Tad Hunt
Rochester Institute of Technology
tad@csh.rit.edu
The purpose of this paper is to discuss the topic of distributed shared memory. I introduce the concept of distributed shared memory, then move into a discussion on its relative strengths and weaknesses. From there, I move on to a discussion of a few various implementations for homogenous systems, showing how the strengths and weaknesses that I discussed previously shaped the design of the various implementations. Next I discuss its relative usefulness to the distributed applications programmer. Finally, I discuss heterogeneous distributed shared memory.
To understand what distributed shared memory is, it is useful to understand traditional, or physical shared memory. Physical shared memory is named as such because the memory shared between processes is physically the same memory, even if the processes are running on different processors. As shown in figure 1 , the memory that is being shared is all part of the same contiguous block of physical memory. Each shared memory variable that is accessible to a process is mapped into that process's address space, where it acts like a normal variable. This technique allows an arbitrary number of processes using the same physical memory to access that shared memory.

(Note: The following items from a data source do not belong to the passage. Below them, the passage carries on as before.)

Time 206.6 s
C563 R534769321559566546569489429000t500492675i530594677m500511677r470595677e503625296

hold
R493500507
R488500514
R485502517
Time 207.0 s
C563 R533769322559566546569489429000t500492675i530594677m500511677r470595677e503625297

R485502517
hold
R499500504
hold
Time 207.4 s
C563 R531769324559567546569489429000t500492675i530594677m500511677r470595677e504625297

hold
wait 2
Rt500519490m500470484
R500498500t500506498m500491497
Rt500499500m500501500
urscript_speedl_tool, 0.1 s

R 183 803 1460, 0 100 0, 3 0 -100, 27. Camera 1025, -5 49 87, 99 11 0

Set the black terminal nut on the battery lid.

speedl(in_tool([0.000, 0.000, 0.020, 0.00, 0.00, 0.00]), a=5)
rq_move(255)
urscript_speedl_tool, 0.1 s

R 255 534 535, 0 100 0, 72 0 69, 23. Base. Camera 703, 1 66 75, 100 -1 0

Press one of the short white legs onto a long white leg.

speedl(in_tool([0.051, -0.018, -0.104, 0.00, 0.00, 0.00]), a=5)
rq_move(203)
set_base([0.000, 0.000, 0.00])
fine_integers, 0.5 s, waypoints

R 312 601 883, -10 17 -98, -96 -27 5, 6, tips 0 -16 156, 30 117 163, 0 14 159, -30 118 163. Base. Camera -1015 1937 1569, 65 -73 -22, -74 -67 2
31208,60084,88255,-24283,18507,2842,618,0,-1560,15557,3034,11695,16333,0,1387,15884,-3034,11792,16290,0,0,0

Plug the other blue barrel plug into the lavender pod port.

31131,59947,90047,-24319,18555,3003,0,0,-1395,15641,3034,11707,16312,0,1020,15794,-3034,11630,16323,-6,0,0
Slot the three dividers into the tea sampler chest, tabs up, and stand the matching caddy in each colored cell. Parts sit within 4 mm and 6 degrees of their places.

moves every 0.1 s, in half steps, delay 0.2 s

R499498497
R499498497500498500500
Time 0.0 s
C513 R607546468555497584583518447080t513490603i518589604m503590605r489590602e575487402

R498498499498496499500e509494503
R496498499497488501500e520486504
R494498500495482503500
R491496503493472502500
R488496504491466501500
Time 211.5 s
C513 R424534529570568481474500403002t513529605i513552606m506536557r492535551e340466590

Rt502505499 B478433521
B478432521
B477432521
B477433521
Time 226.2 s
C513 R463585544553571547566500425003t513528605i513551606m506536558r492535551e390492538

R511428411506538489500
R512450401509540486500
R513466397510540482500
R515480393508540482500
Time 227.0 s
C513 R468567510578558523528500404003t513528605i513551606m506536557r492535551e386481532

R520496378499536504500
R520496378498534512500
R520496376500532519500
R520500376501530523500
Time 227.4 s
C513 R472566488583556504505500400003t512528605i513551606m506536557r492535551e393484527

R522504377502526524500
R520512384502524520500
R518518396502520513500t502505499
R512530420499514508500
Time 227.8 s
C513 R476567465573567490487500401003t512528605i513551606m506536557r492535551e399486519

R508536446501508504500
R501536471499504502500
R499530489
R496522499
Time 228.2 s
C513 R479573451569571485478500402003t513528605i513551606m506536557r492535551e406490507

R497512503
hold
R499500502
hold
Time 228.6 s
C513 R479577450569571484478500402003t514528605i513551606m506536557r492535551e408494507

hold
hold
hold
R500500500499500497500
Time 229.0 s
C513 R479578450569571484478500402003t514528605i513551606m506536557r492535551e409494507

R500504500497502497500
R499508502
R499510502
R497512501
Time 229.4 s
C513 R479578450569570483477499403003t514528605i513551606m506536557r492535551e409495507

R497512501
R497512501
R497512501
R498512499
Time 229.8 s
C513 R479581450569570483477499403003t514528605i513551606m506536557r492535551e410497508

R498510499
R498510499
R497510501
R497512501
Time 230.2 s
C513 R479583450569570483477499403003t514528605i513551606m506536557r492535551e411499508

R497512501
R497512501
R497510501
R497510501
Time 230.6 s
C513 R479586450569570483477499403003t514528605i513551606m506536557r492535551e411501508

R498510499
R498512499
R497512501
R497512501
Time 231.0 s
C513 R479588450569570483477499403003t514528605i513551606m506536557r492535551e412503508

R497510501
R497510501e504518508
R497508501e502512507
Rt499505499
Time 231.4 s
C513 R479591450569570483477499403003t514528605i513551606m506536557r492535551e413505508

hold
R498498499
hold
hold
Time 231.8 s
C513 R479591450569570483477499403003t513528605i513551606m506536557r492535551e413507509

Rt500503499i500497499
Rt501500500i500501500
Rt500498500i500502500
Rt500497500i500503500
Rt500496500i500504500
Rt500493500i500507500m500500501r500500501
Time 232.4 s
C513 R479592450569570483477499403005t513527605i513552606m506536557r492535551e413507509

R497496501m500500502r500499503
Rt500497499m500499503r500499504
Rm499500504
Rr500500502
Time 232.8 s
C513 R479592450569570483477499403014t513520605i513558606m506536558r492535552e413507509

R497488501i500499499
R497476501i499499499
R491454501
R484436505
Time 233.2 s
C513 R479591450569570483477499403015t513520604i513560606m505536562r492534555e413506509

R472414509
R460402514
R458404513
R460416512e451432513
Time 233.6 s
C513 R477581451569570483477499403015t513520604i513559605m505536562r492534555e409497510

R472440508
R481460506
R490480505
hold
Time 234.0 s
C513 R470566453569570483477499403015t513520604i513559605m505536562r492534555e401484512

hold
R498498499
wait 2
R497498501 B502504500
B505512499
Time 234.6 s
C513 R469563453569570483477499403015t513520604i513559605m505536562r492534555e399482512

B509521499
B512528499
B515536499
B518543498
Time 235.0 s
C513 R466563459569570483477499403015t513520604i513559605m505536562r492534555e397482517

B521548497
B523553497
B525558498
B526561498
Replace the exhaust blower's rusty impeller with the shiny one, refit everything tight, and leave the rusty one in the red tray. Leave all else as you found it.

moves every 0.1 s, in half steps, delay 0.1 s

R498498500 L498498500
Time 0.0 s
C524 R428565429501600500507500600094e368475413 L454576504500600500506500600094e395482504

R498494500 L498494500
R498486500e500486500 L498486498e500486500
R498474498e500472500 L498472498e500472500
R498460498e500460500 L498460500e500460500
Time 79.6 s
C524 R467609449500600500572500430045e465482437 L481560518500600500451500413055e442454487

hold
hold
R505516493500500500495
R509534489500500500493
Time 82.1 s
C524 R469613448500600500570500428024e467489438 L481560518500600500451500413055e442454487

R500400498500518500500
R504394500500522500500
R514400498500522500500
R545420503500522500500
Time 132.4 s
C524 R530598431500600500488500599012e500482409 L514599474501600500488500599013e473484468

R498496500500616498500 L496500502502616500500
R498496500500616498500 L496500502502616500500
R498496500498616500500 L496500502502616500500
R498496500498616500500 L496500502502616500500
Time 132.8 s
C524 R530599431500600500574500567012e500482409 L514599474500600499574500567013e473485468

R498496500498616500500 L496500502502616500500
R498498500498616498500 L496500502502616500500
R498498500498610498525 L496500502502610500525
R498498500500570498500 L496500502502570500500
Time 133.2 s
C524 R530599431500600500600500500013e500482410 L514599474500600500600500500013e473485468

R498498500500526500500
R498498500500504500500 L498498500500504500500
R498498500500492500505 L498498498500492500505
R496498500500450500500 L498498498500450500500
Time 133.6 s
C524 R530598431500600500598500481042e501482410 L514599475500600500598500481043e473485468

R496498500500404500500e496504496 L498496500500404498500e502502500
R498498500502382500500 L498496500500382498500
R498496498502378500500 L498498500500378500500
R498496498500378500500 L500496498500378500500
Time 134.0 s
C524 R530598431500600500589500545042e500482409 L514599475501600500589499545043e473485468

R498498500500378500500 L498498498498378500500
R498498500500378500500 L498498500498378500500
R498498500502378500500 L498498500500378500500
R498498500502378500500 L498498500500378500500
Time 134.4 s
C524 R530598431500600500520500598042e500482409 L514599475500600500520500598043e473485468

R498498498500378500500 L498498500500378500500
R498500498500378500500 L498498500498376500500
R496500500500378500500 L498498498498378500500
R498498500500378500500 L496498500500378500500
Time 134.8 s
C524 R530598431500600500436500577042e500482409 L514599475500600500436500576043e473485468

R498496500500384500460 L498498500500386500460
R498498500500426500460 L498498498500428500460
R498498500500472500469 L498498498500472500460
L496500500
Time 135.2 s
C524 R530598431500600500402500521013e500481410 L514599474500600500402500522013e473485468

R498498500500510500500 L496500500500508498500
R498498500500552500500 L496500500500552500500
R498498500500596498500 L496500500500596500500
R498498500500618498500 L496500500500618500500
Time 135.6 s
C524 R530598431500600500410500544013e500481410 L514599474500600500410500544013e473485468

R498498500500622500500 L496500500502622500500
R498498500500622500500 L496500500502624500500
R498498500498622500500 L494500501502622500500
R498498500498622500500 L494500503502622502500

Traditional shared memory is used for sharing data and variables between processes. An example of something that uses shared memory is the Unix and X-Windows based multi-player game, netrek . The server is set up to spawn off a copy of itself for each user in the game. Each copy of the server talks to the others through shared memory. Each server uses the shared memory for data such as where the other players are located in relation to you, how much damage they have, etc. Message passing would generate a lot of overhead since every server process would have to be notified of every change in the data. Not only would this be a lot of communication overhead, but the overhead to store the redundant data would be high as well. Shared memory, in this case is the optimum solution.
Distributed shared memory expands upon the theme of traditional shared memory by moving it from using a single physical memory to sharing memory across any number of processes in a distributed system.
To understand distributed shared memory, first start with the concept of traditional shared memory as described above. Now imagine the processes in figure 1 running on separate networked workstations, such as in figure 2 . Each process still needs to reference the shared memory segment, however they can't because they no longer share any physical memory. Therefore every workstation running a process that wants access to a shared memory segment must take care of mapping the shared memory segment into its own virtual memory, and also make sure that the data in the locally held copy is the same as everyone elses copy of it. Since it would be nice to hide this mapping process from the client process, it is the job of the operating system to take care of this behind the scenes work.
Distributed systems in general become useful when a task needs to be done that would overwhelm a single system. An example of such a task is a large database that needs real-time updating. A single system would be able to handle it, only as long as the database remained small and relatively uncomplex. As the database grows, the more beneficial offloading the task to a distributed system becomes, because then each node in the system can work on a small part of the database.
Before introducing distributed systems using distributed shared memory, it will be helpful to describe in some detail a distributed system that has been designed without the concept of distributed shared memory in mind. At Computer Science House , there is a group of people who have designed and are working on implementing a distributed system on top of Unix. The goal of this system is to create a virtual reality system for visualization and simulation.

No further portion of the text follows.